I desperately need some help to convert my SAS code (currently in Data step format) into a SAS IML. My simulations are exceedingly slow when I increase the numbers greatly and SAS experts such as Rick Wicklin have suggesting vectorizing and using SAS IML to make the code faster and more efficient. The problem is that I am not completely sure how to go about it. If anyone can help me write a SAS IML procedure to make the code super fast and efficient (especially when I increase the complexity i.e. many variables ~ 100, increased sample size ~1000,000, increased number of replication ~1000). For example I use 100,000 for my sample size, 10 timepoints and 100 replications and many variables, my simulations take about 5 hours to run.

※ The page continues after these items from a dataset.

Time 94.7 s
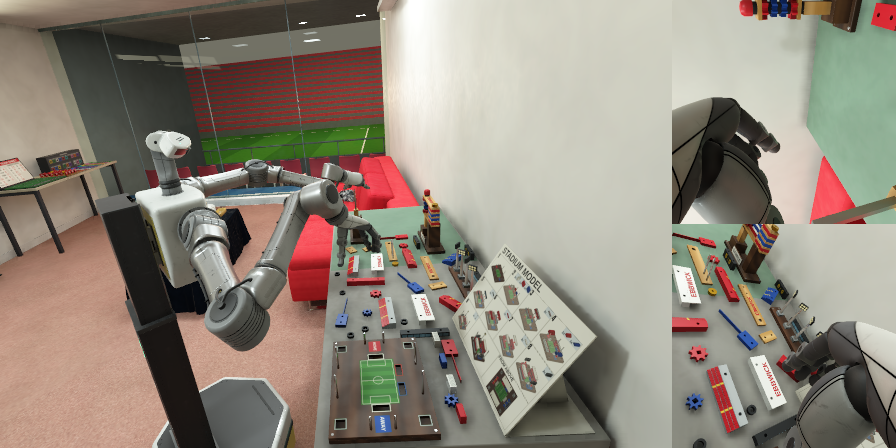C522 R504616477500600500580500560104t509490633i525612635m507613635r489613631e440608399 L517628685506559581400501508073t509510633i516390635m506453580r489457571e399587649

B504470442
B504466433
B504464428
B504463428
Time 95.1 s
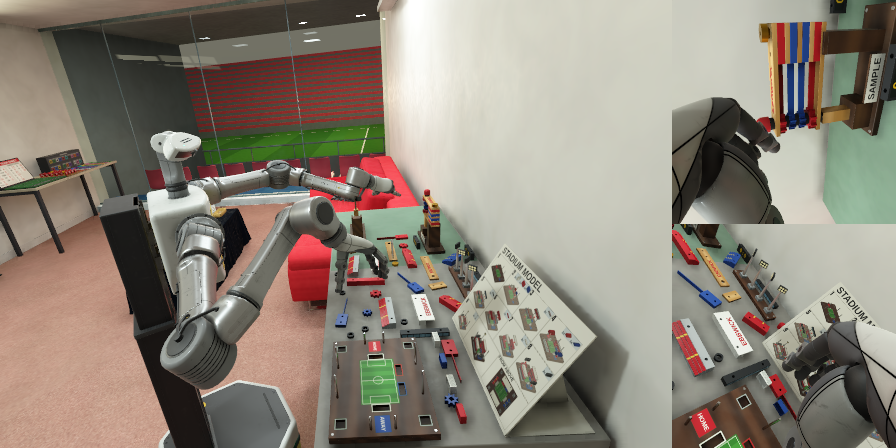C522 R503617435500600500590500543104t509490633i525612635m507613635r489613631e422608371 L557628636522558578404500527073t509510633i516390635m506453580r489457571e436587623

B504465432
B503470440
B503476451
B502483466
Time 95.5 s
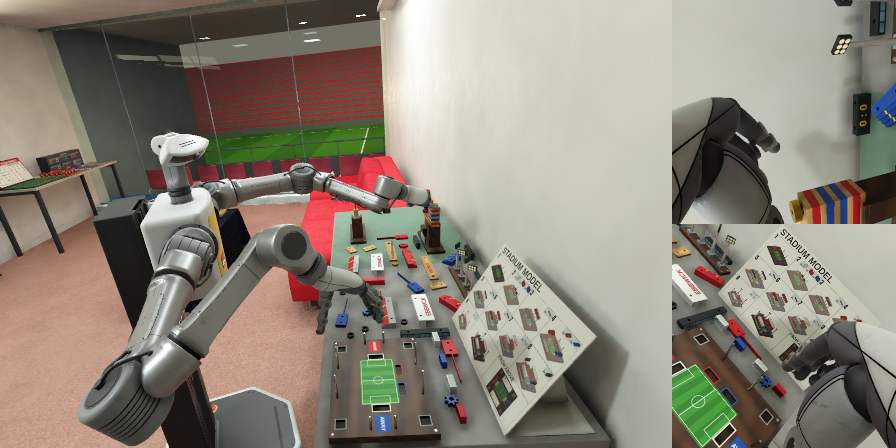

Basically my simulation consists of a nested (hierarchical) type of simulation with individuals nested within neighborhoods and each individuals has different measurement of a particular variable (here age) at different time points. The simulation is then repeated a number of time. After which I reshape the data and compute the statistics. Any help would be greatly appreciated. Here's a sample code. Any help to make this code more efficient and faster would be greatly appreciated especially in SAS IML.

%let reps=10;
%let numNeigh=20;
%let sampsize=30;
%let start=0;
%let endpoint=3;

/*Storing parameters into a dataset*/
Data param;
	MeanAge0=32;
	MeanAge1=40;
	MeanAge2=58;
	MeanAge3=70;
run;

Data simwide;
	set param;
	call streaminit(053018);
		do replicate= 1 to &reps; /*Number of replications*/
			do Envid = 1 to &numNeigh; /*Number of neighborhoods*/

			NeighborhoodScore 	= 	rand('normal', 2, 1);
			array arAGE	{&start:&endpoint} AGE&start-AGE&endpoint;

				do id = 1 to &sampsize; /*size of each sample*/
					do t=&start to &endpoint; /*time points*/
					if t=&start then
						do;
						arAGE{t} =	rand('normal',MeanAge0,2);
						end;
						else if t=1 then
						    	do;
						arAGE{t} =	rand('normal',MeanAge1,3);
							end;
						else if t=2 then
						    	do;
						arAGE{t} =	rand('normal',MeanAge2,4);
							end;
						else if t=&endpoint then
						    	do;
						arAGE{t} =	rand('normal',MeanAge3,2);
							end;
					   end;
					output;
					end;
				end;
			end;
	run;

	/*Transposing the data in a long format*/

Data simlong;
retain replicate EnviD id t AGE;
	set simwide;
		array arAGE	{&start:&endpoint} AGE&start-AGE&endpoint;
	do t=&start to &endpoint;
				AGE =	arAGE{t};
	output;
	end;
		Drop 	AGE&start-AGE&endpoint;
run;

Data simlong2;
	set simlong;
		newID= id + (envid-1)*&sampsize; 
		/*to get a correct idenfification number for the entire population*/
run;

proc sort data=simlong2; by replicate envid id t; run;

/*Computing the statistics*/
/*ideally I would like to automate the process for many variables like age*/

proc sql;
	create table sum1 as
	select replicate, t, 
	mean(age), mean(age) as age
	from simlong2
	group by replicate, t
	order by t;
quit;

proc univariate data=sum1 noprint; 
by t;
	var age; 
	output out=sum2
	pctlpts=2.5 50 97.5 
	pctlpre	=var_p
	mean	=var_mean
	std		=var_SD;
run;

Data sum2;
retain varname;
	set sum2;
	varname="age";
run;
proc print data=sum2;
title1 "Distribution of simulated variable by timepoints";
run;

Rick_SAS · Posted 05-31-2018 08:38 AM

I don't recall suggesting that you should use "to make the code faster and more efficient." In general, there is no reason to think that an IML simulation will run faster than a well-written DATA step simulation. Since you know how to write the code in the DATA step, you might try improving the efficiency there.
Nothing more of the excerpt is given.